Singapore - Deflation

Singapore experiences its first deflation in 5 years when consumer prices fell 0.3% in November on a year-to-year basis. Deflation, in economics is defined the decrease in average price level of good and services.

While it may be good news to the consumers as their purchasing power increases with more money in their pocket for other things, investors and the government get cautious over a sustained decrease in the price level.

‘Decrease? I am still paying the same for my food, public transport and medical bills.’

Prices of food, healthcare and education amongst other items has in fact, avoided the drop and in fact rise by 2.9%, 1.8% and 2.7% respectively. For the average consumers, there is nothing to cheer about besides a drop of 2.1% in clothing and footwear.

What led to the overall fell in prices is mainly due to the fall in the price of private road transport – a decline of 7% as compared to last year. This is attributed to the decrease in the price of COE premiums from almost $100,000 in January 2013 to around $76,094 for Cat E in the first round of bidding in December 2014. With over 100,000 cars hitting 10 years old next year, these decade old cars is due for de-registration and thus expect an influx of COE supply and prices to fall further.

The fall in Brent crude oil from US$115 a barrel in June to the current price of US$61 a barrel has caused downward pressure to the average price level of good and services. With the advent of better technology such as hydraulic drilling in the US and the use of alternative fuel, coupled with a slow growth in China and OPEC’s price war, it is unlikely that prices will hit the US$100 mark in the near future.

The housing sector is also affected as the property and rental market start to slow down.

What does it means to the consumers?

If there is sustained deflation, there will be a downward deflationary spiral where aggregate demands will fall and companies to cut down on production. Consumers will put off spending knowing that future prices will be cheaper and this hurts the economy and increases unemployment. With lower wage, the problem exacerbates and price declines further – something you witness in Japan over two decades.
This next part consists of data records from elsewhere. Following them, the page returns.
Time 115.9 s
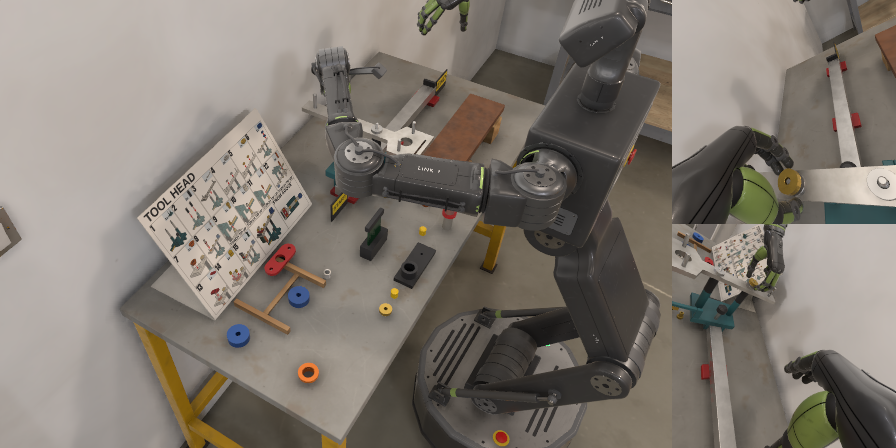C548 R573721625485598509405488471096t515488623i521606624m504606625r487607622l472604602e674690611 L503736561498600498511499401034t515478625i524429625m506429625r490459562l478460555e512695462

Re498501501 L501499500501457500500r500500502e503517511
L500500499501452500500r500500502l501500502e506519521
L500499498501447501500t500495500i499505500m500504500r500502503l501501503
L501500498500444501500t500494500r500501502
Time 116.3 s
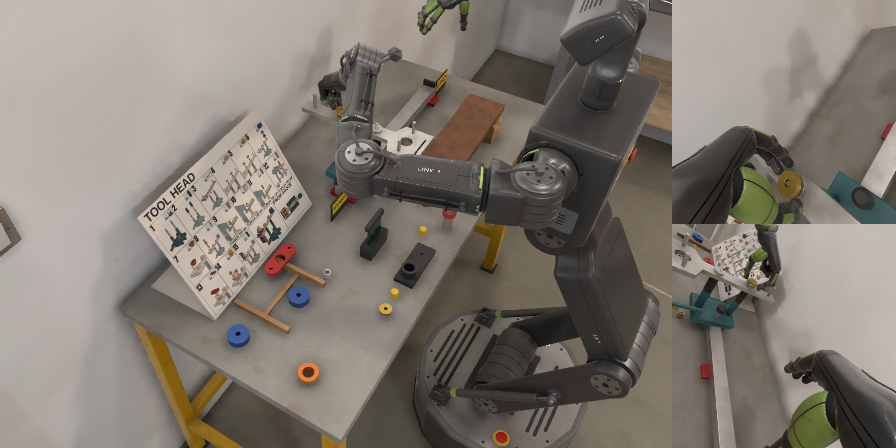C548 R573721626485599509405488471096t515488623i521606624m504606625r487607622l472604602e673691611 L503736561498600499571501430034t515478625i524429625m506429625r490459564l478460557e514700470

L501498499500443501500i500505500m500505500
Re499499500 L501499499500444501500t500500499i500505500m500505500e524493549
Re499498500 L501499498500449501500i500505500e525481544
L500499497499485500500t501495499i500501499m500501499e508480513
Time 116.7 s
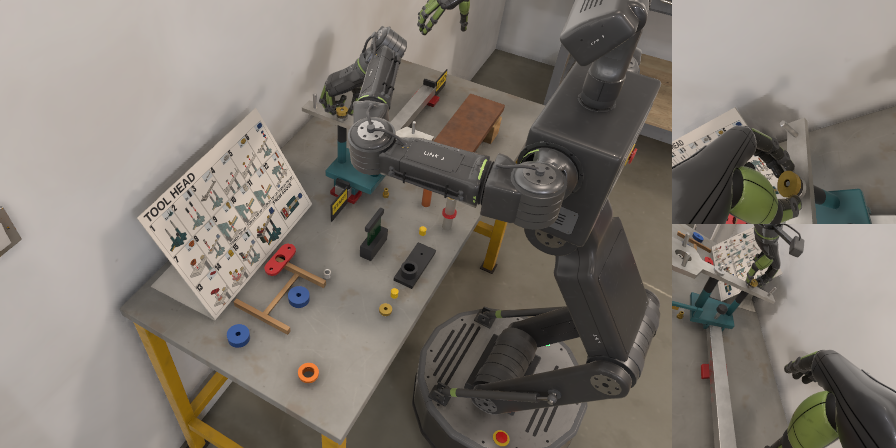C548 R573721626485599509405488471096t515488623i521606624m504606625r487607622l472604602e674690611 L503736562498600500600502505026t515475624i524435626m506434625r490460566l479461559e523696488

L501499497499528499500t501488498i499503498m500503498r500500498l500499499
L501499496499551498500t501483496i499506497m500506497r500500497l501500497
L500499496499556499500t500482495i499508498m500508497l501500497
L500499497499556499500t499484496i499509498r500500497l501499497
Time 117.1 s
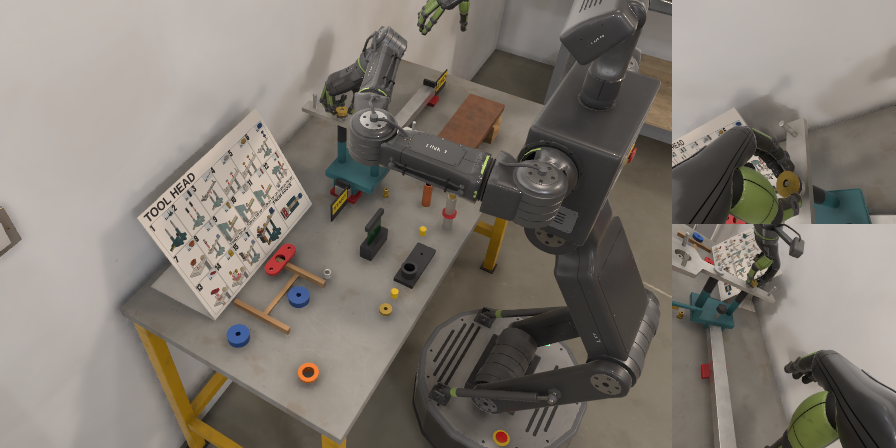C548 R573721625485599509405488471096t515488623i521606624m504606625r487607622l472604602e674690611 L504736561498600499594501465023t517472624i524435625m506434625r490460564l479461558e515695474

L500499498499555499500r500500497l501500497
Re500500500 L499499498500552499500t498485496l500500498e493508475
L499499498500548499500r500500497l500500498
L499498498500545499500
Fortunately, Singapore seems poised to be able to resist the deflationary pressure due to a tight labour market and increasing population. The fall in the general price level is unlikely to be passed on to the consumers as companies face high rental cost and sticky wages. So don’t expect the price of your groceries, MRT and Bus fares  and other necessities to fall.

What about investors?

Investors should remain cautious if the prices of Brent continues to decline to inflection point. The slide will cause concerns for companies in the offshore and marine industry such as Sembcorp, Keppel and COSCO as profits dwindled with declining global demands.
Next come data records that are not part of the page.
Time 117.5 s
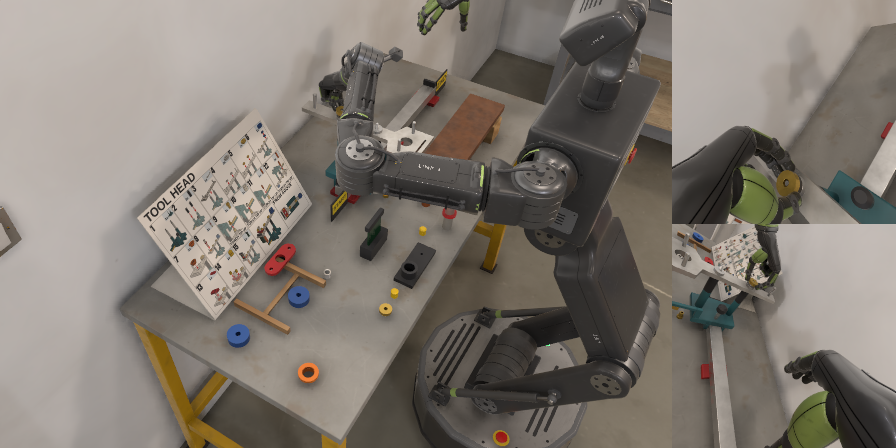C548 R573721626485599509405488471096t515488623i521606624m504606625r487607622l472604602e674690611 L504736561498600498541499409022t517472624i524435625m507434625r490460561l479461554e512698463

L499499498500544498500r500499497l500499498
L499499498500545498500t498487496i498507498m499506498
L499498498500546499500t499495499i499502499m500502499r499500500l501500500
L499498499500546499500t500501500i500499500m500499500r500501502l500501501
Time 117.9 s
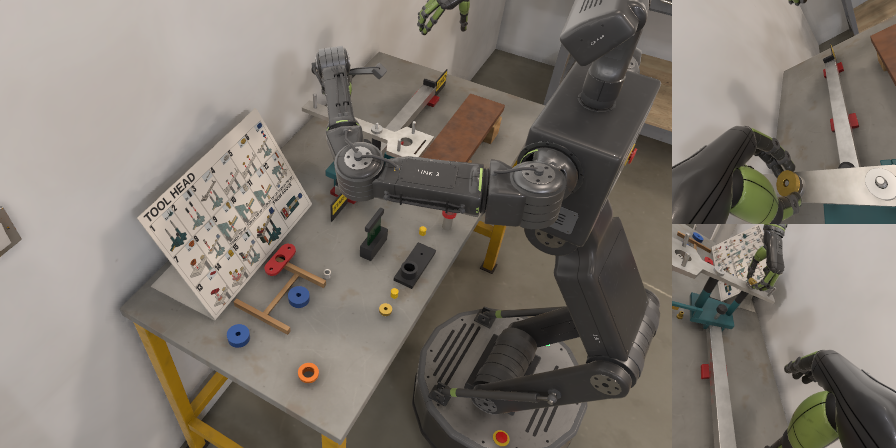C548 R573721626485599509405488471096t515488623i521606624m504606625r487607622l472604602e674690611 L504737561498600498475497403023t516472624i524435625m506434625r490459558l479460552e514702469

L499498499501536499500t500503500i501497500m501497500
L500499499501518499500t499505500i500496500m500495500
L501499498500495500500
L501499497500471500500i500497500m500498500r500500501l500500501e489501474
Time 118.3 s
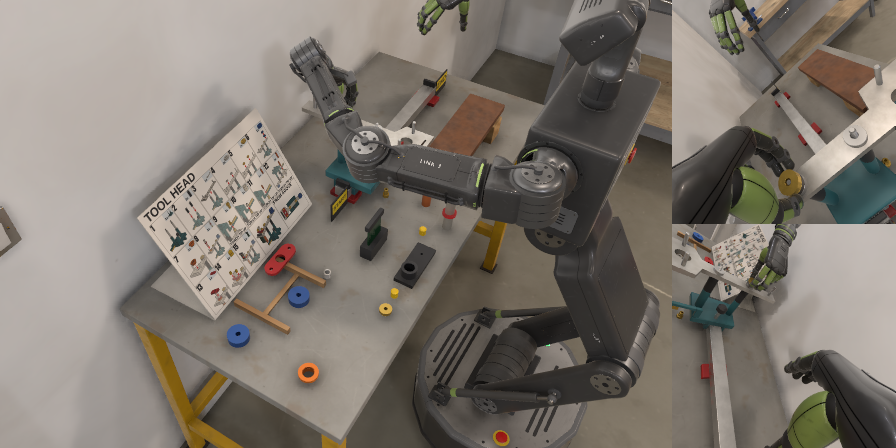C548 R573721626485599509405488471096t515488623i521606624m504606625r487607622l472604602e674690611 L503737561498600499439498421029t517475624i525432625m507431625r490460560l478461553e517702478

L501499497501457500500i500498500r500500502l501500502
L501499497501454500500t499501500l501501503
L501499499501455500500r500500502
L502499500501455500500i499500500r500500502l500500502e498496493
The roubles crisis may further inject uncertainties to the market and may often lead to spillover effects on countries that are exposed to Russia such as the US, Germany and eastern Europe that relied heavily on Russian economy. For example, Germany’s company Siemens lost 14% of the revenue, Volkswagen has lost 20% in the same period and Adidas has shut down stores in Russia. American companies like McDonalds, FordMotors and ExxonMobil were also hurt by the fallout due to sanctions and decline in sales.

While there are mixed results from the falling prices, there is no cause of concern for Singapore, for now. Core inflation is expected to average between 2 to 3 per cent in 2015.